The results show that the generalised wave equation strongly dominates the restricted versions of the regression, with adjusted \(R^2\) 0.72 and 0.74 for National and London universes respectively. The nearest contender is momentum, with adjusted \(R^2\) of 0.52.

The signs of the coefficients are as expected, so for example d.c takes the value .7 in the national model - this would take the value 1 in a ‘pure wave equation’ model, the reason being that if we take d.c to the left-hand-side we get the second difference in time of c. The restrictions have highly significant F statistics, so we reject them.

4 Current forecasts

Using the unrestricted specification we can feed in the current values for \(\Delta_t(c)\) (d.c or momentum), \(\Delta_i(c)\) (D.c or cross-sectional price slope) and \(\Delta_i^2(c)\) (D.D.c or cross-sectional price curvature).

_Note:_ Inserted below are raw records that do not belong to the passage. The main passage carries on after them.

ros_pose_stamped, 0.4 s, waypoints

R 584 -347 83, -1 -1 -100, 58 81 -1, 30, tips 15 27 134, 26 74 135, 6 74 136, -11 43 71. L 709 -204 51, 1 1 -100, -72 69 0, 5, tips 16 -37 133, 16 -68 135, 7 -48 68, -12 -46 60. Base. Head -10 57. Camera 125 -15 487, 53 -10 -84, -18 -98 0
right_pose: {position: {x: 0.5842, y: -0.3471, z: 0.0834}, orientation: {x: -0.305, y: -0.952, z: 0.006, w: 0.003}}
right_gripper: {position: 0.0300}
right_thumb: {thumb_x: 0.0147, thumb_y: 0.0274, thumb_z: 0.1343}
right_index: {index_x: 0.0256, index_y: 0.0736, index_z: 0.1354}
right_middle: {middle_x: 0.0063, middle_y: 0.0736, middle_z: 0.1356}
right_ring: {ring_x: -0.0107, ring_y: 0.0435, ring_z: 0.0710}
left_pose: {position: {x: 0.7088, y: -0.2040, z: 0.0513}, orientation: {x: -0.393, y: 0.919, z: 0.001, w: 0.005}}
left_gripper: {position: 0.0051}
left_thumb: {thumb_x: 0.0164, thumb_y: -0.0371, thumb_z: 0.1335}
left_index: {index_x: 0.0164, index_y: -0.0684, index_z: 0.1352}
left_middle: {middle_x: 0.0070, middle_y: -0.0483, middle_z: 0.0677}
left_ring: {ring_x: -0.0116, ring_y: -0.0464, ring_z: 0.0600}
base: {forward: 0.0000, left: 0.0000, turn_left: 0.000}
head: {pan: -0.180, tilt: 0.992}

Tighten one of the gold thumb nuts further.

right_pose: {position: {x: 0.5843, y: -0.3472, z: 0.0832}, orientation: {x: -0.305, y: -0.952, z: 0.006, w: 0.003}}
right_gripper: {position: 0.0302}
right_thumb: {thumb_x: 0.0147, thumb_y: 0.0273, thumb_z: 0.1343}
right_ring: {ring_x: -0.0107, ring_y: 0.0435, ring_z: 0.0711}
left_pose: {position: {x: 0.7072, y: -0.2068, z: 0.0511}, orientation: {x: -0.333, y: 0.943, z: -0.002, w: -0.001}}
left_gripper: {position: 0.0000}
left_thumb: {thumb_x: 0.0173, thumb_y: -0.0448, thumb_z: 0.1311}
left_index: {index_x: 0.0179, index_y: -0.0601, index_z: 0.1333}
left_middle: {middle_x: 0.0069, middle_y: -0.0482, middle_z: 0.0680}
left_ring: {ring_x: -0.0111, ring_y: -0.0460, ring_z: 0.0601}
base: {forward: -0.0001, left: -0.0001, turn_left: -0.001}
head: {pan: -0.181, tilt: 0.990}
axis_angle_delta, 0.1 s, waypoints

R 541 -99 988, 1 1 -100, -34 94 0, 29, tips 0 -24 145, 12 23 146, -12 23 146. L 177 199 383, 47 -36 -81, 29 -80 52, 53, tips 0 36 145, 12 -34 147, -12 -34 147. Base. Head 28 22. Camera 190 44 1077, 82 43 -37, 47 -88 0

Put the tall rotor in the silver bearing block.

The results are tabulated. This then is a 1-year forecast for the cyclical part of log return which is driven from the ‘ripple effect’ and captured in the generalised wave equation. Being 1-year forecasts they exclude seasonal effects - seasonals are addressed in another white paper.

London model
Area price/m2 log(price/m2) 12m cyclical forecast
WC: London 14900 9.6 NA
W: London 11900 9.4 -0.031
NW: London 9000 9.1 -0.027
N: London 7200 8.9 -0.037
E: London 6300 8.8 -0.030
KT: Kingston 5900 8.7 -0.020
UB: Southall 5000 8.5 -0.034
CR: Croydon 4600 8.4 -0.027
RM: Romford 4200 8.4 NA

National model
Area price/m2 log(price/m2) 12m cyclical forecast
WC: London 14900 9.6 NA
NW: London 9000 9.1 -0.025
SE: London 6700 8.8 -0.027
CR: Croydon 4600 8.4 -0.018
CO: Colchester 3100 8.0 0.003
B: Birmingham 2600 7.9 0.013
M: Manchester 2400 7.8 0.025
BL: Bolton 1900 7.5 0.036
TS: Cleveland 1500 7.3 NA

  • The ‘edge’ areas do not have forecasts in this specification because the price curvature is undefined.

  • The forecast for NW and CR differ across the two models because neither the coefficients nor the cross-sectional slope and curvature data are the same for this area. The definition of slope and curvature has been arbitrary in units of ‘x’. Nevertheless, the differences are less than 1%.

  • In general we can see that the negative cyclical return which started in London early 2016 is rippling slowly out, and the positive return which preceded it has reached the northern centres.

5 Conclusions

  • A finite difference version of the wave equation can be fitted to price data with significant coefficients on all components

  • The equation dominates three alternative specifications

  • It has significant forecast power both nationally and in the London region and \(R^2\) exceeding 0.7

  • There is a simple and powerful intuition behind the quantified ‘ripple effect’: quite simply that when prices are ‘out of line’ in the 2nd derivative, they mean-revert

  • The forecasts are plausible and economically significant in magnitude

Author: Giles Heywood